The final issue for our consideration is the appropriateness of the trial court's denial of defendants' motion for summary judgment.

Summary judgment, under Rule 56(c), ARCP, is to be entered where there is *1066 no genuine issue as to any material fact and the moving party is entitled to judgment as a matter of law. The moving party has the burden of establishing the absence of a genuine issue as to any material fact. Whether the trial court was correct in denying defendants' motion for summary judgment depends upon whether the affidavits presented by the defendants show, as a matter of law, no malice in defendants' broadcasts.

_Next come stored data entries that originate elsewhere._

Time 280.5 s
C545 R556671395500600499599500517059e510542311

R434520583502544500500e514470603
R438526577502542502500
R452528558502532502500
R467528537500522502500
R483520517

For a publication to fall within the actual malice standard of New York Times Co. v. Sullivan, 376 U.S. 254, 84 S. Ct. 710, 11 L. Ed. 2d 686 (1964), it must have been made with a knowledge of its falsity or with a reckless disregard as to whether it was false or not. There is no need in this case to determine whether the plaintiffs are public figures because the complaint alleges "Sullivan Malice." Moreover, since only punitive damages are claimed, "Sullivan Malice" must be proved in any event. Gertz v. Robt. Welch, Inc., 418 U.S. 323, 94 S. Ct. 2997, 41 L. Ed. 2d 789 (1974). This actual malice standard was further elaborated on in St. Amant v. Thompson, 390 U.S. 727, 88 S. Ct. 1323, 20 L. Ed. 2d 262 (1968); there it was stated that reckless disregard requires:

* * * sufficient evidence to permit the conclusion that the defendant in fact entertained serious doubts as to the truth of the publication.

88 S. Ct. at 1325.

In examining the depositions and affidavits submitted on summary judgment we find that Carlton Cordell, news director of WALA-TV, was first apprised of the contract in question on July 14, 1975, when he received a phone call from a Mobile Auditorium Board member. Cordell then attempted to verify this information. This verification included obtaining a copy of the contract and contacting the City Controller to confirm certain aspects of the contract.

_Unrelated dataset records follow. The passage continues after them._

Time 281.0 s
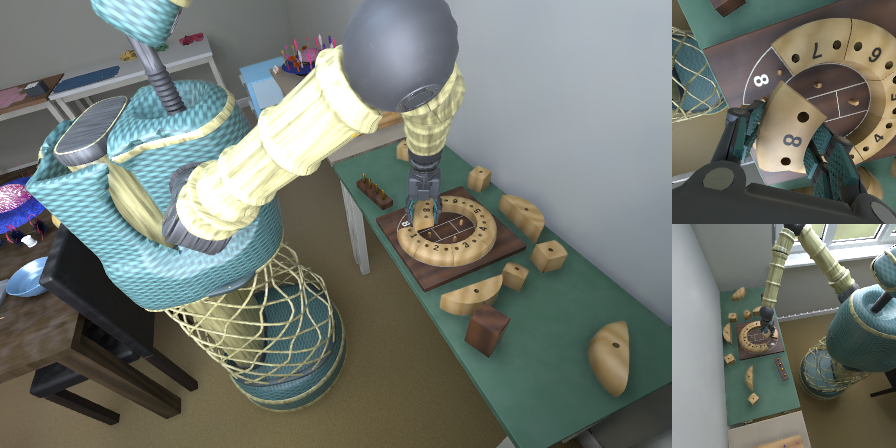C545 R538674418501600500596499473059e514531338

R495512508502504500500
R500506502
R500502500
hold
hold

Following the initial broadcast on July 15, 1975, Cordell was informed by Gabriella Gray of alleged inaccuracies in the broadcast. Cordell states he offered to send a reporter to meet with her. Gray denies this.

WALA-TV made further attempts to gather additional information after the July 15th broadcast. A reporter was assigned to the story and various officials at City Hall were contacted.

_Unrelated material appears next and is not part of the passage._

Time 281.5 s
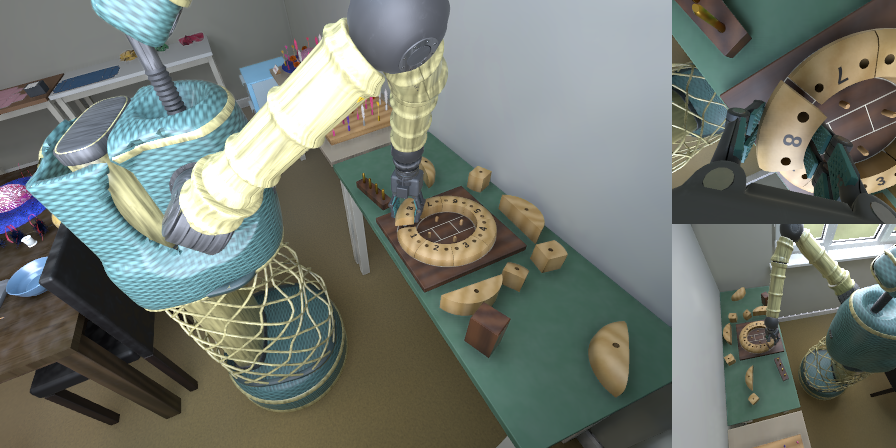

On July 22, 1975, Cordell received a letter from Gray's attorney which informed him that the information being broadcast was in error and on July 25, Commissioner Greenough issued a statement concerning this story which was not in accord with defendants' story. WALA-TV continued with its version of the story. In total, WALA-TV aired this story over forty times during an eleven month period.

In viewing the above facts in a light most favorable to the plaintiffs we find no error in the trial court's denial of defendants' motion for summary judgment. Whether the defendant entertained serious doubts as to the truth of these broadcasts is a question peculiarly suited for a jury determination. American Benefit Life Ins. Co. v. McIntyre, 375 So. 2d 239 (Ala.1979); Loveless v. Graddick, 295 Ala. 142, 325 So. 2d 137 (1975).

We are of the opinion that the trial court was correct in denying the defendants' motion for summary judgment, but erroneously granted the motion to dismiss. Thus, we affirm the summary judgment order and reverse the motion to dismiss order.


TORBERT, C. J., and FAULKNER, JONES[1] and EMBRY, JJ., concur.


[1] Justice Jones, sitting for Justice Bloodworth, has listened to the tape recording of oral argument.